Getting that time and space to think was what I was really the most excited for when I got the Joan Mitchell residency. But COVID ended up being the actual thing that gave me that. It's like I'm always chasing time and money. And weirdly, I got that with COVID... It's like unlearning my life because it's totally against my personality. So, it was really hard and felt really wrong. I was just beating myself up for not making anything, and not doing anything. And then I had to constantly remind myself that I don't need to be pumping out photos to make something meaningful.

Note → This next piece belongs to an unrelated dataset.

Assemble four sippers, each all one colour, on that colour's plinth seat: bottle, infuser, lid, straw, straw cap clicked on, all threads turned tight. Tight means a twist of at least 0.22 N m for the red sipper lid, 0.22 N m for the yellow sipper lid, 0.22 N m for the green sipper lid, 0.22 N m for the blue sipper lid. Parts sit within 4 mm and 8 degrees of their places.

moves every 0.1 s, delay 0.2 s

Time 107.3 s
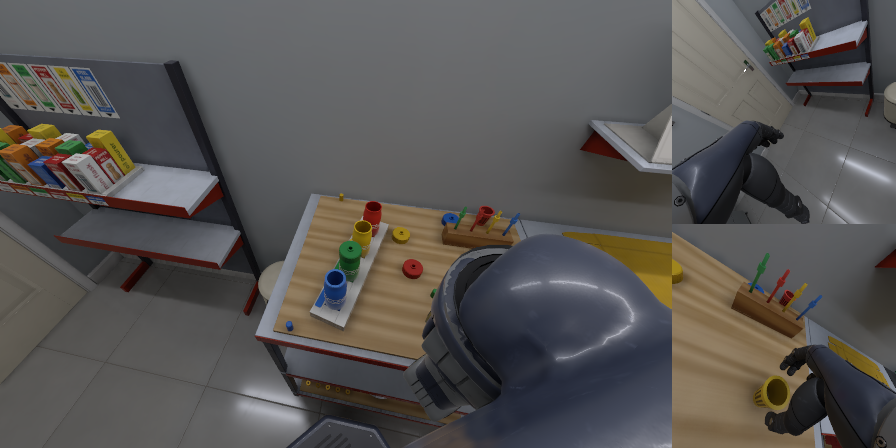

Now that the pandemic is subsiding a little bit, and I’m continuing on this project with my sister and starting to put together a portfolio of that, and pitch it out to publications, and actually get the word out there in a way that I've never really done before. So, that's exciting. I’m finally putting some older projects to rest, and thinking about some other really different approaches to new work. Food and my body are two things I have always thought about alongside my work but never tied them in, so I'm starting to think about how to get the ideas out of my head and into something physical.